RankingSEO is a Web-based app for SEO practitioners. I help redesign the experience of tracking keywords and comparing complex data.

My role
User research, prototyping, UX design, UI design
Results
Retention rate doubles
Increase of clients in news and media industry
Introduce UX mindset to the teams
Set the design principles for RankingSEO
Framing the problem

It all starts from a request - Users need a tag system.
But why? Why users need it and what do they want to achieve?

For an advanced SEO practitioner, chances are they need to track tons of different keywords at the same time. For one thing, they need a simple way to manage keywords. For another, a friendly dashboard to help them easily notice changes and compare data is needed. And these two were what RankingSEO fails to do.

Behind the request of a tag system are the real user pain points, which are...

Pain point 1

Users found it difficult to manage keywords. The picture below is that they show me how they do it with Excel during user interview on google meet

Pain point 2

Users found it difficult to compare the data

Build & Align

To leverage our team’s knowledge, I decided to conduct a series of internal user studies with a powerful tool - paper cutouts UI.
With paper cutouts, a fun environment that is easy-to-exchange thoughts was set up in the process

After understanding our users’ goal and pain points, I drafted many different concepts UI cards, then cut them out and set up sessions with team members, where I asked them to redesign the information and data table. Those drafts served as triggers to make them think.

It was a huge success! Not only was it fun, I was able to see them think out loud in a user perspective. For example, everyone mentioned to improve the information hierarchy and how data sorting. I also learned from developer team what data would be hard to show.

Ideas are fully discussed and they also added new features with post-its. e.g. What if user can pin certain keywords so that they don’t need to filter it out all the time?

Test & Iterate

I took all my learnings from the paper cutout sessions with teams, then narrowed in on 3 main use cases for the following testing to validate the ideas.

After much discussion, main goals that we want users to achieve have become clearer. And these goals become the task scenarios in the following testing.

case 1 : tag & filter keywords

Here comes a task from your manager. In response to the company's goal for next month, he wants you to manipulate these 5 big data-related keywords and keep an eye on their performance, and finally export a report containing only these five words to him.

case 2 : pin the keywords (new)

Find out the keywords whose rankings are on the google first page and are improved compared to 30 days ago. And to easily track those words next time, you need to add them to the pin board.

case 3 : compare the data

You need to export all the keywords whose rankings are behind your main competitors A, C and E to your manager.

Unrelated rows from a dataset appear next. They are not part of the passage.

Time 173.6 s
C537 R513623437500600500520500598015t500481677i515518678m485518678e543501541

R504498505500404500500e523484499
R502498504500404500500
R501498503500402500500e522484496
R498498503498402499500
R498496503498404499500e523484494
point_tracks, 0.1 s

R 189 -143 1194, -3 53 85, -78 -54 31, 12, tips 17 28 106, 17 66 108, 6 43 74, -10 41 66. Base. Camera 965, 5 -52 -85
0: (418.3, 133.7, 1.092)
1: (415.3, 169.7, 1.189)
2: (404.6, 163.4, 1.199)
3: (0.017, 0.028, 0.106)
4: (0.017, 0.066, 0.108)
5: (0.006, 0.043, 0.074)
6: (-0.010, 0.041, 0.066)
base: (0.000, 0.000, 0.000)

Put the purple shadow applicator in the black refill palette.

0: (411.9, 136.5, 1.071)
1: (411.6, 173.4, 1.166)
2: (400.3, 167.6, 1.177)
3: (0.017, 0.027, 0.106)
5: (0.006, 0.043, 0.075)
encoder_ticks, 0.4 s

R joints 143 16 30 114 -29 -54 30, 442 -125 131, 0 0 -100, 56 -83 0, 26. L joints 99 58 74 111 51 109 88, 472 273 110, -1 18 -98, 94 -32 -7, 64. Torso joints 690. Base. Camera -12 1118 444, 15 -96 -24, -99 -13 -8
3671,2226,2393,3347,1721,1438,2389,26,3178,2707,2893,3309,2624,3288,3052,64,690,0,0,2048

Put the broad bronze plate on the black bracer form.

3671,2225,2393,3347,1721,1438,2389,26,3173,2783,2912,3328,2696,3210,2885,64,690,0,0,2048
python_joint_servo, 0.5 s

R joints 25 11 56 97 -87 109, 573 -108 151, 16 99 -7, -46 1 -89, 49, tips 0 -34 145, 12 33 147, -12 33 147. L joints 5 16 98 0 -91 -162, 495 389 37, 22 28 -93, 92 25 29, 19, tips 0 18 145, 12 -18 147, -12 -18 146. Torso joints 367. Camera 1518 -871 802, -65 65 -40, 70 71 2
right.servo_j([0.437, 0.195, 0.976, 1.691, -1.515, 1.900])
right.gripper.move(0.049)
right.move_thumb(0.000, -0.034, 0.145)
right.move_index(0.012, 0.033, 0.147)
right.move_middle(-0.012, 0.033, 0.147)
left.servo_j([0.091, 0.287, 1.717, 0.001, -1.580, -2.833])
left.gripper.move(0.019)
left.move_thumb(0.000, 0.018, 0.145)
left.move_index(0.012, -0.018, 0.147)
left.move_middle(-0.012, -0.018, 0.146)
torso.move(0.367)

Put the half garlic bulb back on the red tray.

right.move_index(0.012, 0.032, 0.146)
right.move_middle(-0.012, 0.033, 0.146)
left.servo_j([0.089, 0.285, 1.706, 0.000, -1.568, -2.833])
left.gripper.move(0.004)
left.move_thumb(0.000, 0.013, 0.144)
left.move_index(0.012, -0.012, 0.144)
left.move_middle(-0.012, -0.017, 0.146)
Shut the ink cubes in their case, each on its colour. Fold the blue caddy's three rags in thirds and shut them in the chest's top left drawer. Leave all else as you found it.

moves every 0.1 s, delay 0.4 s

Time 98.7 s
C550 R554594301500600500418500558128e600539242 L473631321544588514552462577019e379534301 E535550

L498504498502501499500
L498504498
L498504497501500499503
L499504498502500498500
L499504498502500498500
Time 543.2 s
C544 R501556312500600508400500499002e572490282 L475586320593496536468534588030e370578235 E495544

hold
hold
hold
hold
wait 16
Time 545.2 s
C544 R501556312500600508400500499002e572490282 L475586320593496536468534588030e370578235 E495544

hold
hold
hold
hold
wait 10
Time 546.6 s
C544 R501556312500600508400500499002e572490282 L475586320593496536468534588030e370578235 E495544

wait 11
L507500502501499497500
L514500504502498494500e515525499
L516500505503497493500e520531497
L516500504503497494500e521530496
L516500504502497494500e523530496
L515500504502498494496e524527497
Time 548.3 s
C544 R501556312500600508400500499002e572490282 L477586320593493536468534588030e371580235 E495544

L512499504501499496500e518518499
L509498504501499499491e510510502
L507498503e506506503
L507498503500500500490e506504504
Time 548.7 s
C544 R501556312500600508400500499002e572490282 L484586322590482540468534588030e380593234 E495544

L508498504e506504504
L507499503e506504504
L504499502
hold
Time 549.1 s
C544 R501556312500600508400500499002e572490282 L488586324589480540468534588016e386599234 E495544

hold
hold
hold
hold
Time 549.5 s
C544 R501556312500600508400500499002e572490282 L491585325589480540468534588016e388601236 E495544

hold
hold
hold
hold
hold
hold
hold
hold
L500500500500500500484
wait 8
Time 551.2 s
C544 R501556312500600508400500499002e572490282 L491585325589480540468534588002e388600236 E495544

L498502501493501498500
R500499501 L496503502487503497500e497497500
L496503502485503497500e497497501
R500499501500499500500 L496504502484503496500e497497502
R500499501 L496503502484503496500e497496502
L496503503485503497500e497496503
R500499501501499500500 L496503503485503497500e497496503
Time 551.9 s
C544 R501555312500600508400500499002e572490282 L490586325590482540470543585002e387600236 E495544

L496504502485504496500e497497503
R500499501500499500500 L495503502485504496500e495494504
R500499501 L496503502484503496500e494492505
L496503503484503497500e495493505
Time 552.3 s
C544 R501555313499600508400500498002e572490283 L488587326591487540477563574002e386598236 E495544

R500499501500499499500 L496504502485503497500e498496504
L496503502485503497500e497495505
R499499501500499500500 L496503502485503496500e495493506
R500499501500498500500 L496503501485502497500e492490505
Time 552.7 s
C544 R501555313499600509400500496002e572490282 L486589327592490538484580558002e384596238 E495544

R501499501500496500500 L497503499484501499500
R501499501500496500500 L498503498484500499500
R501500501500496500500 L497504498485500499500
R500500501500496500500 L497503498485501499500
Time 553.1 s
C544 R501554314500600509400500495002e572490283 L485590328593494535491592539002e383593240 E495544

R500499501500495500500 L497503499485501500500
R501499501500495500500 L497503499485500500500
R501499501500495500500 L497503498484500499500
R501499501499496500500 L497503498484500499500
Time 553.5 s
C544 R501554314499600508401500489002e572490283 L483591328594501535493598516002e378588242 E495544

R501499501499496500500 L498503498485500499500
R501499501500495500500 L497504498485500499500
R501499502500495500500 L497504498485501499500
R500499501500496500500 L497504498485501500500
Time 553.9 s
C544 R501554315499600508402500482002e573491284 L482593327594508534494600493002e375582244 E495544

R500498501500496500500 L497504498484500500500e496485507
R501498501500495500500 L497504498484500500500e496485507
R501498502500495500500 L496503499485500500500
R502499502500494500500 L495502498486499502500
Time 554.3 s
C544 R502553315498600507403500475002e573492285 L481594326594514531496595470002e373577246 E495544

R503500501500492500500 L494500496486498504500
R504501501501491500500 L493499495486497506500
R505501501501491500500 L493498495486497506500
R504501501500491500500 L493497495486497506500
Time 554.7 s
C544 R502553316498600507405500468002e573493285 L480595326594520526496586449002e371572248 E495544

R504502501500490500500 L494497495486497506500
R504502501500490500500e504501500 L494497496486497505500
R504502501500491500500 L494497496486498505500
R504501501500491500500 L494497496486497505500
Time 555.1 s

Test with hi-fi prototype and conduct the session with clear rules to make sure we make the most of it.

A pilot round was be hold first with my own team members. As for the second round, I recruited users from other teams in our company. We tested 5 users within 3 days.

Handoff & Release

Keywords and the tag system

The tag system is important but what we learn from our test is that users don’t want to be disturbed while doing the most important thing - tracking their keywords. In other words, the tag system shouldn’t be over emphasized than keyword itself. So I work closely with developer to make sure the color, the way it shows and also hides are clear but not annoying.

User can quickly filter out keywords with same tag, then compare himself with his competitors in no time.

Data table

We have made great changes in the information architecture. First, data was seperated into two tabs according to different user behaviors, tracking project keywords and comparing with competitors. Then, with appropriate titles and sorting function, it allows user to analyze information to derive insights.

Besides, a lot of effort are put on subtle improvements to make the data table more friendly, e.g. fixed header, zebra stripes, pagination and display density, sortable column and selected action

The Design Principles that gradually reached consensus in the process.

During the discussion, we noticed that questions like “ Is it clear and clean? ” or “ Is is friendly for users to compare? ” are mentioned so many times. It prompts us to think what’s the appropriate principles for our product to guide us in making decisions.

principle one : clear

A SEO practitioner gets exposed to lots of data per day. We want to make sure that every data is meaningful to them on our product.

principle two : easy-to-compare

With tons of data shown directly is useless. To make users act on it, we allow users to compare, filter and sort in order to derive insights.

We release the new design within 3 months, which doubles the retention rate and keeps receiving positive feedbacks from users. In short, our users track more keywords and come back more often to monitor their performance than before.